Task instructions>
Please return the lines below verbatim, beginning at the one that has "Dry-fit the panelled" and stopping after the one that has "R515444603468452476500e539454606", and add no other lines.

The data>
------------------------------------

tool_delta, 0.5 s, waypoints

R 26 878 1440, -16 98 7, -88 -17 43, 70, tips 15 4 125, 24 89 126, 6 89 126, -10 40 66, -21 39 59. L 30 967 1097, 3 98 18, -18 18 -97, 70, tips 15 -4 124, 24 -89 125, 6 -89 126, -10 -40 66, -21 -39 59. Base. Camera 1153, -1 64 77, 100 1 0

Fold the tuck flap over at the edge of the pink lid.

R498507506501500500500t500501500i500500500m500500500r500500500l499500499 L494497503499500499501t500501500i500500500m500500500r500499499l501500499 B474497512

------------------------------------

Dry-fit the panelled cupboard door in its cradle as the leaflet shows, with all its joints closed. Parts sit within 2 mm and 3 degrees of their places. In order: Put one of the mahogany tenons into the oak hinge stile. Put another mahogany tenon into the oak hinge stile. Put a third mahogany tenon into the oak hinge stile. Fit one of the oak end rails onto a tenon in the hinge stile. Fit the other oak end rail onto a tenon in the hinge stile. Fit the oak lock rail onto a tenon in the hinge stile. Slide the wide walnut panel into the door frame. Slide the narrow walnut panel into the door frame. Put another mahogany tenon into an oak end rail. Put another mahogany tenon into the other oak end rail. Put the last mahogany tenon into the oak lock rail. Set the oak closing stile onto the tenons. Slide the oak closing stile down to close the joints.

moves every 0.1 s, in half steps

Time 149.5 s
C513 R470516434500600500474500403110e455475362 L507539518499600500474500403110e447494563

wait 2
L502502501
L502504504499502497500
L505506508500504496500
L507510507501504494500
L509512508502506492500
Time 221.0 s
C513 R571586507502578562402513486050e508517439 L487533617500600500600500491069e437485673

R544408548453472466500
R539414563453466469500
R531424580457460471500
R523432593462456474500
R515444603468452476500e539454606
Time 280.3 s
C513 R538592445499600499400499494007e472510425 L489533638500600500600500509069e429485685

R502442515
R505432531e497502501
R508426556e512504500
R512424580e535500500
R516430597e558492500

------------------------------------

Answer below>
Dry-fit the panelled cupboard door in its cradle as the leaflet shows, with all its joints closed. Parts sit within 2 mm and 3 degrees of their places. In order: Put one of the mahogany tenons into the oak hinge stile. Put another mahogany tenon into the oak hinge stile. Put a third mahogany tenon into the oak hinge stile. Fit one of the oak end rails onto a tenon in the hinge stile. Fit the other oak end rail onto a tenon in the hinge stile. Fit the oak lock rail onto a tenon in the hinge stile. Slide the wide walnut panel into the door frame. Slide the narrow walnut panel into the door frame. Put another mahogany tenon into an oak end rail. Put another mahogany tenon into the other oak end rail. Put the last mahogany tenon into the oak lock rail. Set the oak closing stile onto the tenons. Slide the oak closing stile down to close the joints.

moves every 0.1 s, in half steps

Time 149.5 s
C513 R470516434500600500474500403110e455475362 L507539518499600500474500403110e447494563

wait 2
L502502501
L502504504499502497500
L505506508500504496500
L507510507501504494500
L509512508502506492500
Time 221.0 s
C513 R571586507502578562402513486050e508517439 L487533617500600500600500491069e437485673

R544408548453472466500
R539414563453466469500
R531424580457460471500
R523432593462456474500
R515444603468452476500e539454606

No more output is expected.